Die vielen Kisten und Instrumentenkoffer des Orchesters stehen noch im Eingangsraum – die Christuskirche ist eben keine Konzerthalle. Auch im Kircheninneren ist es voll, schon der Bachchor und der unterstützende Chor der Musikhochschule brauchen einigen Platz, dazu dann noch die üppig besetze Deutsche Staatsphilharmonie Rheinland-Pfalz. Aber für das Publikum ist noch genügend Platz. Zum Glück. Denn der ganze Aufwand der fast zweihundert Musiker ist ja kein Selbstzweck. Und Anton Bruckners dritte Messe in f‑Moll, das Hauptwerk des Konzertes am Tag der Deutschen Einheit, sorgt dafür, dass die Christuskirche auch akustisch gut gefüllt wird.
Aber die Fülle des Klangs wurde nie drückend, der machtvolle Klangapparat – und Bruckner nutzt den durchaus ausgiebig – beschert dem Publikum keinswegs eine beschwerliche Enge. Ganz im Gegenteil. Der prägendste Eindruck nicht nur bei der Bruckner-Messe, sondern auch schon in der Altrhapsodie von Johannes Brahms, war die feine Ausgestaltung aller Klänge. Und das ist ein unbedingtes Verdienst Ralf Ottos. Ein wirklich großes noch dazu.
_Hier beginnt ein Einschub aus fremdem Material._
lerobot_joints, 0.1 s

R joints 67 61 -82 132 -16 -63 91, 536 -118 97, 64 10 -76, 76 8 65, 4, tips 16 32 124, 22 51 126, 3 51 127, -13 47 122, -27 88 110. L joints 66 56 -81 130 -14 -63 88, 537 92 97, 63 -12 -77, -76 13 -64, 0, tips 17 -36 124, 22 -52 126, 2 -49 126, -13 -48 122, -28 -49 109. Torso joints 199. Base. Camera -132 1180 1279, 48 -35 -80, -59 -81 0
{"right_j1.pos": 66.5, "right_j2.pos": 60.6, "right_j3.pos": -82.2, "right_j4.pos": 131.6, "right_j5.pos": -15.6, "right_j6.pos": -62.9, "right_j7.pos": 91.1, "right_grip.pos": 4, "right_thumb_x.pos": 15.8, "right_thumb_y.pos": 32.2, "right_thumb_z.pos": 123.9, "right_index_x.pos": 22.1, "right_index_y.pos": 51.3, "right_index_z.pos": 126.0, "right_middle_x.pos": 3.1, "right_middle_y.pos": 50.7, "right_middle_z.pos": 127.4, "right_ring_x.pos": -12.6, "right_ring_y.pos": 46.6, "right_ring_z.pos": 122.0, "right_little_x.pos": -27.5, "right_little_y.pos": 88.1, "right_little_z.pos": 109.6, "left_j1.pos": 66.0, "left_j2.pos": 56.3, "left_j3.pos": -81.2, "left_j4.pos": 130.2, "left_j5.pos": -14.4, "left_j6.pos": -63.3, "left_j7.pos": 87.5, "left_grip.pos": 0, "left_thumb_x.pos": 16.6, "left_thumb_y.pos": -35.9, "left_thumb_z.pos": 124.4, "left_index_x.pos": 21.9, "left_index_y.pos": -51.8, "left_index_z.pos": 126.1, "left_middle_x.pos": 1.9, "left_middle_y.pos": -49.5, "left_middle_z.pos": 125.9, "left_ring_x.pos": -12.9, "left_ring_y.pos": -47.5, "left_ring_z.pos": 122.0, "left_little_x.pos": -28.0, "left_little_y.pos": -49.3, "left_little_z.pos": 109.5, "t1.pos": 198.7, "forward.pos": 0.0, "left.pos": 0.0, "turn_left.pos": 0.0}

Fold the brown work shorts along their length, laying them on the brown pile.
Die geradezu verrückt wirkende Detailgenauigkeit in Chor und Orchester geht nämlich mit einer ungeahnten Offenheit der Brucknerschen Musik einher. Was da an Vorbereitung dahinter stecken muss!
Erstaunlich intim klingt die größte Messe Bruckner in der Christuskirche. Das ist nicht gerade kammermusikalisch, aber trotz der teilweise mächtig geschichten Chor- und Orchesterklänge – irgendwie muss Bruckner ja noch zu erkennen sein – doch immer ganz direkte Musik, die sich nicht nur dem unbedingten Glauben ihres Schöpfers verdankt, sondern diese felsenfeste Gewissheit auch weitergeben kann – ohne zu verhehlen, dass vieles anders sein könnte. Der gern mal auftrumpfende, besserwisserische Bruckner kommt hier nicht zum Klingen. Ob es nun die berückende Innigkeit des Gloria ist oder die großartig ausgeformten Kontraste des Credo: Überall in dieser Messe herrscht ein lebendig-atmender Klang, der vor allem eine Geborgenheit in überlegter Gestaltung vermittelt, die sich den Rausch immer wieder versagt – und so vieles überhaupt erst zu erkennen gibt.
Der Bachchor singt das wie ein gebändigter Tiger: Voller Kraft, mit pulsierender Wildheit und natürlichem Instinkt, die aber ganz dem Willen des Dirigenten-Dompteurs Otto unterworfen sind und – ohne gebrochen zu weden, ohne an Ausstrahlung zu verlieren – zivilisiert wurden. Das ist immer ein schmaler Grat zwischen banalem Klangrausch und gefühlsduseligem Kitsch, den Bruckner im Idealfall von seinen Dirigenten verlangt. Und noch dazu technisch nicht ohne Tücken. Otto wandelt sicher – und führt das Publikum so nicht nur zum Erleben, sondern zum ganz neuen Kennenlernen dieser großen Messe.